オリザラで1日3桁キャッチしていた経験もあって、ダウンサイジング版が出る! と聞いただけで股間に生温かい広がりを感じそうになったもんですw
ザラパピーのサイズ・重さ
ザラパピーは全長75ミリ、自重1/4oz (実測7.5g)のペンシルベイトです。
当時のカタログには【オリジナルザラスプークを30%小さくした】という文句が踊っていましたが、一番最初に見た時は、『え、30%?! もっと小さいでしょ!』というのが正直な感想でした。
オリザラのボリュームに慣れていた事もあり、そのサイズに少々頼りなさを感じたのです。
しかし実戦投入してみるとこのサイズは実に理に適ったものであり、そして最強だったのです。
ザラパピーのアクション
ザラパピーの泳ぎは横へのスライドを得意とする典型的なスティックベイトアクション。
僅かな入力にも機敏に反応し、気持ちいいぐらいに首を振ってくれます。
この首振りの素直さとスライド幅の大きさはまさにオリザラのDNA。しかも純血のものです。

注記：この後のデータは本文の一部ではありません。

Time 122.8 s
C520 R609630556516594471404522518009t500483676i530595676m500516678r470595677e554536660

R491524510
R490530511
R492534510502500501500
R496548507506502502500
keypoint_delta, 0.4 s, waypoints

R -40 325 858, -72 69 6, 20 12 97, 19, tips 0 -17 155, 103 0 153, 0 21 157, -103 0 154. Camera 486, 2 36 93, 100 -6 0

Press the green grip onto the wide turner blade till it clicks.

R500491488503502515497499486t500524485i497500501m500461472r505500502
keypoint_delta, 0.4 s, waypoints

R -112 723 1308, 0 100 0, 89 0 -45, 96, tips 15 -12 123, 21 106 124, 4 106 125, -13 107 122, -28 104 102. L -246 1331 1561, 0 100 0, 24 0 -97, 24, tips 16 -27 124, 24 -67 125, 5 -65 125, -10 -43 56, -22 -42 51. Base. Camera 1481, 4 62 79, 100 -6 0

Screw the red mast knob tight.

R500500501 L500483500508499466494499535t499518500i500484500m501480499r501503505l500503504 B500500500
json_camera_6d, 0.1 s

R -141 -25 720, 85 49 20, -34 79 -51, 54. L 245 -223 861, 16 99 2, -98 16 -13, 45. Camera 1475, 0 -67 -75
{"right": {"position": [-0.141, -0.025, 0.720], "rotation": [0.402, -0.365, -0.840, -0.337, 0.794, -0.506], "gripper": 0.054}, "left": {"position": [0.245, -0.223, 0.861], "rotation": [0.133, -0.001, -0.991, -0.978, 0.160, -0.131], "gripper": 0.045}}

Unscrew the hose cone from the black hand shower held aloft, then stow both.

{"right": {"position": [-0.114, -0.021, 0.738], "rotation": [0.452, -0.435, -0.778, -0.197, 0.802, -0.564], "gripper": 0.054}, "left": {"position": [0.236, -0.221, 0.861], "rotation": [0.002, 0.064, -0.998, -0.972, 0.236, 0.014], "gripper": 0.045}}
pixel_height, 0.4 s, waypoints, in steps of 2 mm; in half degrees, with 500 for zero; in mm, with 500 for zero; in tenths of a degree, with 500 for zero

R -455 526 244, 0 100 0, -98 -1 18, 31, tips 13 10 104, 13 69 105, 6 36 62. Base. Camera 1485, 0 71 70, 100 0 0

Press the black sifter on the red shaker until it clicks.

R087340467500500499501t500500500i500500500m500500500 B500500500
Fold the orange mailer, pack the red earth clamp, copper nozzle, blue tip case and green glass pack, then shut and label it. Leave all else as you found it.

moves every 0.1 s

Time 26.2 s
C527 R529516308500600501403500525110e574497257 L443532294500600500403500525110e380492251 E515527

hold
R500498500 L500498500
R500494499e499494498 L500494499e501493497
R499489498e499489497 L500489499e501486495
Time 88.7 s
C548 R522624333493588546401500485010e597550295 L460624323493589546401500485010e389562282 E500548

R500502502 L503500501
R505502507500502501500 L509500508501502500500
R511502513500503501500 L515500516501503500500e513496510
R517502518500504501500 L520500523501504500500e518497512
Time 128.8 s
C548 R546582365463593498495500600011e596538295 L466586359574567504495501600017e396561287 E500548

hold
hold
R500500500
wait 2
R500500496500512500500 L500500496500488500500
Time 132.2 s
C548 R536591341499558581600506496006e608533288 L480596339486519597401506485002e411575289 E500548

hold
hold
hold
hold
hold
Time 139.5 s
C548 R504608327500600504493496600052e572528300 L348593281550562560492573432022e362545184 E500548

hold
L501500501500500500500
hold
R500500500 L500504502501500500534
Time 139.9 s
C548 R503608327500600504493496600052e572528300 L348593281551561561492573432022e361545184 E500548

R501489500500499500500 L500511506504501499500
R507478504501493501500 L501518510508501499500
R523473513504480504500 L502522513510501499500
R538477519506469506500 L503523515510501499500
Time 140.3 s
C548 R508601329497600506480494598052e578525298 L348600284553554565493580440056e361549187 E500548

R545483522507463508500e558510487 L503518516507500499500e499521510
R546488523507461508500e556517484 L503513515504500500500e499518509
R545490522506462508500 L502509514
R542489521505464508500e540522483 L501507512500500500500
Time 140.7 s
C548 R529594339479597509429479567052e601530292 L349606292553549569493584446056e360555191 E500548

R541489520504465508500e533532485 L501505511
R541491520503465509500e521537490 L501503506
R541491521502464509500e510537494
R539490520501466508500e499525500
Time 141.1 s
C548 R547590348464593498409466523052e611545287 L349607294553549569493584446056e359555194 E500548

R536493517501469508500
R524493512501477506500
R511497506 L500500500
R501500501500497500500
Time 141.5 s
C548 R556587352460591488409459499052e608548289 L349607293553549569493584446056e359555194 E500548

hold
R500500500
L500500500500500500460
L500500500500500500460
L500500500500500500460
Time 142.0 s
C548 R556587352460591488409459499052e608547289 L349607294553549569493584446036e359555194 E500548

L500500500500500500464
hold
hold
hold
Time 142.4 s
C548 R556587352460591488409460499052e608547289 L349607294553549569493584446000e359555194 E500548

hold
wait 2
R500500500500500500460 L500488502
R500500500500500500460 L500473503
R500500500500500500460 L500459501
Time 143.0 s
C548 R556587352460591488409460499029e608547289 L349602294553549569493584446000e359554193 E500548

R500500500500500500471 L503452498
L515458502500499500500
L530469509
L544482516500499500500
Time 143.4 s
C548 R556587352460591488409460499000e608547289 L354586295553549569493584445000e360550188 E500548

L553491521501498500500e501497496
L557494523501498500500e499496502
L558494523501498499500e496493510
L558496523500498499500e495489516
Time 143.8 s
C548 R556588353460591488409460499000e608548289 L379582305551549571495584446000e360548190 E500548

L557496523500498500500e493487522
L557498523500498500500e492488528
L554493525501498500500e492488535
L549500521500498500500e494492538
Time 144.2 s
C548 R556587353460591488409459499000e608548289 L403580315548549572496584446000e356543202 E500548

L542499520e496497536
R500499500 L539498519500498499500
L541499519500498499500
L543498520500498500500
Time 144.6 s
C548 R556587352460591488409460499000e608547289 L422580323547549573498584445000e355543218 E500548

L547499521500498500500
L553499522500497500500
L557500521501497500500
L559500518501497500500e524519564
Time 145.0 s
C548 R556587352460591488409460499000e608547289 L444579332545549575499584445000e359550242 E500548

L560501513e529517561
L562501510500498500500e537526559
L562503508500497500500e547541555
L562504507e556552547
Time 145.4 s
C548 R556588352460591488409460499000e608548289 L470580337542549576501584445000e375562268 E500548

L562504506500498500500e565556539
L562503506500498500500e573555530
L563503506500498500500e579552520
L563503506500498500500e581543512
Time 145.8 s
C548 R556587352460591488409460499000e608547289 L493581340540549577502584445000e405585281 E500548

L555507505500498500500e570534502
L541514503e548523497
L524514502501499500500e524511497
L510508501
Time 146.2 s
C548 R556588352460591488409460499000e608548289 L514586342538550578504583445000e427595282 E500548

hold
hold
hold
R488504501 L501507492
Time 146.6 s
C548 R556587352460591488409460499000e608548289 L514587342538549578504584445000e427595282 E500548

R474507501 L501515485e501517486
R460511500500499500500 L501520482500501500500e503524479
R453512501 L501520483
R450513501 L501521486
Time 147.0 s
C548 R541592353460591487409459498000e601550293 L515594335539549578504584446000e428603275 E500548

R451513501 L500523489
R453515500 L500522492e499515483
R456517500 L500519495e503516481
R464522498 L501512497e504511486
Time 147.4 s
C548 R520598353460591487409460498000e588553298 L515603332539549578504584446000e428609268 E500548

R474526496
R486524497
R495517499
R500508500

しかしザラパピーにはオリザラと決定的に違う点があります。
それはダイブアクションが得意な事。
オリザラがあくまでも水面勝負なルアーなのに対し、ザラパピーには水面だけでなくダイビングアクションも難なくこなす器用さが備わっているのです
実はザラパピーのこの器用さが誕生から30年以上も色褪せずに第一線で活躍し続けられる最大の強みでもあるのです。
ザラパピーの強み『弱いポップ音』
なぜザラパピーのダイビングアクションが強みなのかというと、それは ”ペンシルベイトでありながらポップ音を出せるから” これに尽きます。
しかしそのポップ音はポッパーなどが出すものとは根本的に違い、非常に小さく弱いサウンド。
ベイトフィッシュが水面に落ちた蚊などの昆虫を捕食する際に発するプチッともポチュッともつかない弱いサウンドが出せるのです。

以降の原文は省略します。